Since 1977, the European Union has also been involved in some capacity with the G7 Summit. The Union is not recognised as an official member, but gradually, as with all Europe-linked affairs, the Union has integrated itself into the conversation and is now included in all political discussions on the annual summit agenda. 

 

When was the ‘G’ formed?

Back in 1975, when the world was reeling from its very first oil shock and the subsequent financial fallout that came with it, the heads of state and government from six of the leading industrial countries had a face-to-face meeting at the Chateau de Rambouillet to discuss the global economy, its trajectory, and what they could do to address the economic turmoil that reared its ugly head throughout the 70s. 

 

Why does the G7 exist?

At this very first summit ─ the ‘G6’ summit ─, the leaders adopted a 15-point communiqué, the Declaration of Rambouillet, and agreed to continuously meet once a year moving forward to address the problems of the day, with a rotating Presidency.
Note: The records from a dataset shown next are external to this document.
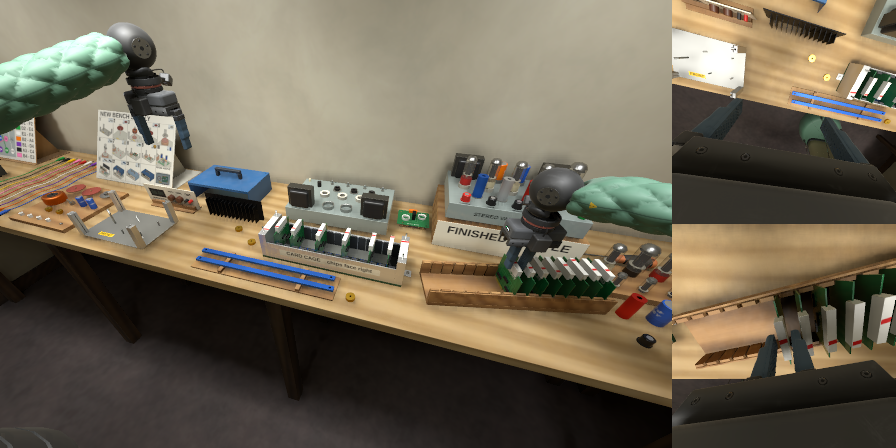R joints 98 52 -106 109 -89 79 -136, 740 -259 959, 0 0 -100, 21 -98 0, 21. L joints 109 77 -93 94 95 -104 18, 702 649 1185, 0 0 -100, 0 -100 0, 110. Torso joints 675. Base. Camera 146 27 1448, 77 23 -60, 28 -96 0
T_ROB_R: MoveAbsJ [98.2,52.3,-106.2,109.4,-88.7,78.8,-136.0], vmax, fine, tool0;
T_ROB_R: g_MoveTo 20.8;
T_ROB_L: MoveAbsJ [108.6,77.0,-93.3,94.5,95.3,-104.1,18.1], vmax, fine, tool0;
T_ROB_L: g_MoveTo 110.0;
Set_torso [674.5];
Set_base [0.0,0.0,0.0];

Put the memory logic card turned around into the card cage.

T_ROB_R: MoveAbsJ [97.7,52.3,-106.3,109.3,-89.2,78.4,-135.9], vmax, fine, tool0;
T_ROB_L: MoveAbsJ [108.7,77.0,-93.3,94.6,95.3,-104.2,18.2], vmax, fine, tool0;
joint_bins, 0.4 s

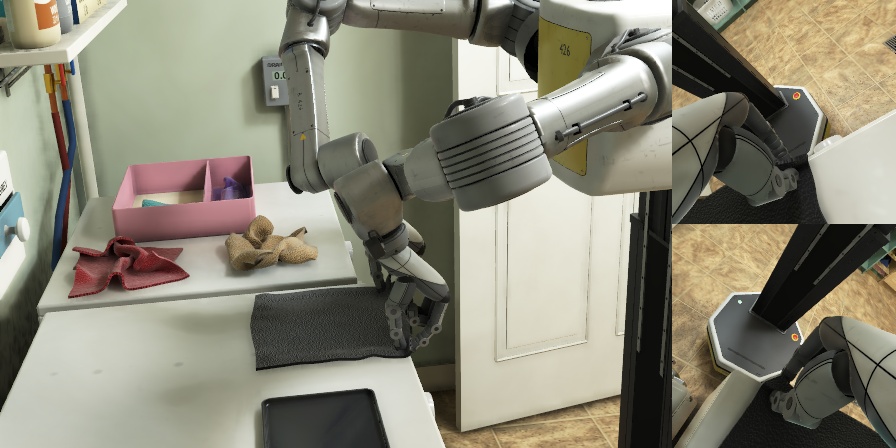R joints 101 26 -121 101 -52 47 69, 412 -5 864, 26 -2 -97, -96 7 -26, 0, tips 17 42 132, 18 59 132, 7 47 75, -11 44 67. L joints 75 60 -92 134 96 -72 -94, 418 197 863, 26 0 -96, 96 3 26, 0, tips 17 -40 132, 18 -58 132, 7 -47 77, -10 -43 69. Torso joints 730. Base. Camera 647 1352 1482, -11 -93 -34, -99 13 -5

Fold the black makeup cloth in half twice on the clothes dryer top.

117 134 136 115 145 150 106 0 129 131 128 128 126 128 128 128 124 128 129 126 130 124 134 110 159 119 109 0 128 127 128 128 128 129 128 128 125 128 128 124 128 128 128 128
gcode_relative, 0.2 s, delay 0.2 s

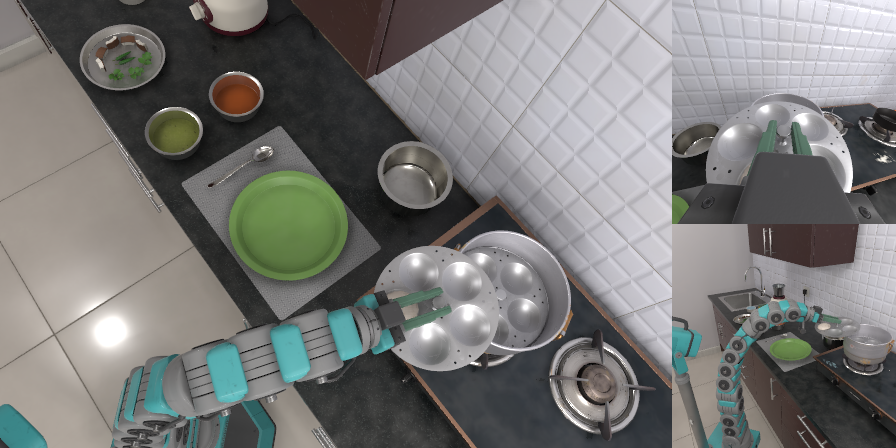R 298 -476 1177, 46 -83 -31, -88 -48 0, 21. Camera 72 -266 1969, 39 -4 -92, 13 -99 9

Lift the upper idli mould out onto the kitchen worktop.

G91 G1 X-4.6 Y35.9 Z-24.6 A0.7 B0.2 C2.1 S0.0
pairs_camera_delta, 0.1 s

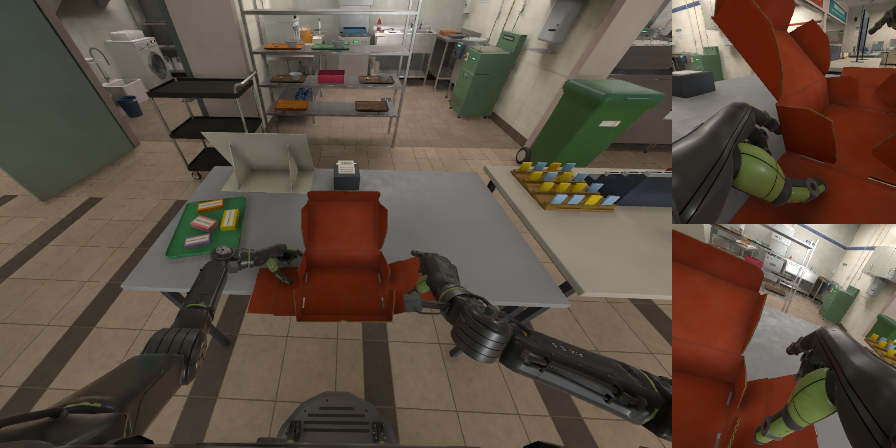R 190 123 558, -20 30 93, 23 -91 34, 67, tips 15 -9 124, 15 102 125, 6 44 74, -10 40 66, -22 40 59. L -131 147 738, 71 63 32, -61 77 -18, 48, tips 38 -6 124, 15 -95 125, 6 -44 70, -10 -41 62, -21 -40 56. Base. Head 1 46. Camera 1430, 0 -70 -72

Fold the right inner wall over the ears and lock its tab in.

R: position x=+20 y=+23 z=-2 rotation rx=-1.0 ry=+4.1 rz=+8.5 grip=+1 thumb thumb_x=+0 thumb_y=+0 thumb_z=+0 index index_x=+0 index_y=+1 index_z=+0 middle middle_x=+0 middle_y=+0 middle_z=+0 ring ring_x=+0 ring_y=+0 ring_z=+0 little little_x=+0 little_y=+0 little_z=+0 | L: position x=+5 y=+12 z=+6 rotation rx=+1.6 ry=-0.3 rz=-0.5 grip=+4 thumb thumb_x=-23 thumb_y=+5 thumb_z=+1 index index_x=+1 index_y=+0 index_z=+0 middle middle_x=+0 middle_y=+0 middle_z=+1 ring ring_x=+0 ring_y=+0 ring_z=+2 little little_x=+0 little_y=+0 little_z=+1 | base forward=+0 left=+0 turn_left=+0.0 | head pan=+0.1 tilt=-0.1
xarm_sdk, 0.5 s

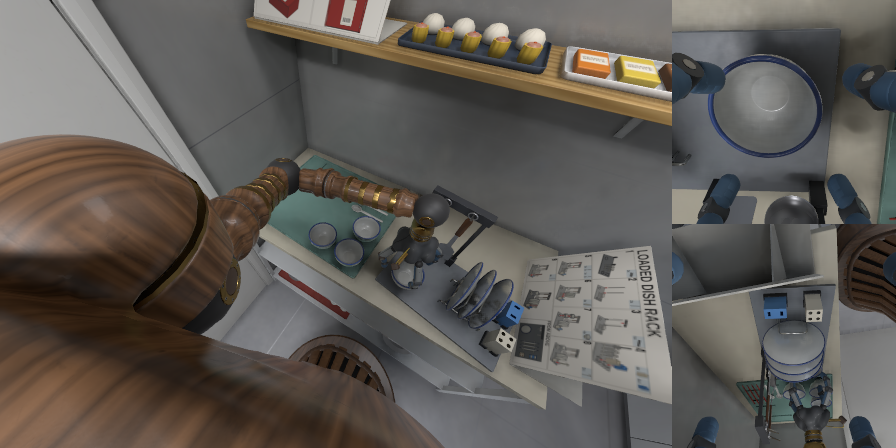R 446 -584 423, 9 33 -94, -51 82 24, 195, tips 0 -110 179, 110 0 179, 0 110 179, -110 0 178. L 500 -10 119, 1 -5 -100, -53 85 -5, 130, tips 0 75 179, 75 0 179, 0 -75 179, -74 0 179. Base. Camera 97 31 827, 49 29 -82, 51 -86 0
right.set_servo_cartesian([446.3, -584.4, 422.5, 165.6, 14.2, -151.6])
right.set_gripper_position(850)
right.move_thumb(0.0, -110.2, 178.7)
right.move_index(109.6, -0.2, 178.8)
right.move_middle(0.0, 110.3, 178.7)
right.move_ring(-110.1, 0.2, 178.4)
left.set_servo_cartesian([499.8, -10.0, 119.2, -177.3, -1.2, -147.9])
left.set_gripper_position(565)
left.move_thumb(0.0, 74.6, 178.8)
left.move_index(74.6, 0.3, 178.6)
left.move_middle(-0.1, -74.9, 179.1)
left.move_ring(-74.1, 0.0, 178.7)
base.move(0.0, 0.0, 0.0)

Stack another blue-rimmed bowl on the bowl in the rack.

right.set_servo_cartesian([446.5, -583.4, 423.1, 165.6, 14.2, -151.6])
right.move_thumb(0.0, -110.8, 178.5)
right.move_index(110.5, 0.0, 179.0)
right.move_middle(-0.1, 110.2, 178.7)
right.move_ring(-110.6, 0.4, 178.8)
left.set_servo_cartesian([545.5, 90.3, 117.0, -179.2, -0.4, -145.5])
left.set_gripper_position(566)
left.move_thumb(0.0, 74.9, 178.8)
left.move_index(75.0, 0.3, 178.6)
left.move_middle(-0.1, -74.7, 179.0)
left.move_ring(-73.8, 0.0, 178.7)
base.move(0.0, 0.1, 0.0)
One year later, Canada was welcomed into the fold, and the ‘G6’ became seven and has remained so ever since ─ Russia’s inclusion and exclusion not counted. 

 

The group, as previously mentioned, was born in the looming shadow of a financial crisis, but its purpose is more significant than just economics. When leaders from the group meet, they discuss and exchange ideas on a broad range of issues, including injustice around the world, geopolitical matters, security, and sustainability. 

 

It’s worth noting that, while the G7 may be made up of mighty nations, the bloc is an informal one. So, although it is considered an important annual event, declarations made during the summit are not legally binding. That said, they are still very influential and worth taking note of because it indicates the ambitions and outlines the initiatives of these particularly prominent leading nations. 

 

Where is the 2021 G7 summit?

This year, the summit will be held in the United Kingdom deep in the southwest of England, with Prime Minister Boris Johnson hosting his contemporaries in the quaint Cornish resort of Carbis Bay near St Ives in Cornwall. 
 

What will be discussed this year? 

After almost two years of remote communication, this will be the first in-person G7 summit since the novel Coronavirus first took hold of the globe, and Britain wants “leaders to seize the opportunity to build back better from coronavirus, uniting to make the future fairer, greener, and more prosperous.”

 

The three-day summit, running from Friday to Sunday, will see the seven leaders discussing a whole host of shared challenges, ranging from the pandemic and vaccine development and distribution to the ongoing global fight against climate change through the implementation of sustainable norms and values. 

 

According to the UK government, the attendees will also be taking a look at “ensuring that people everywhere can benefit from open trade, technological change, and scientific discovery.”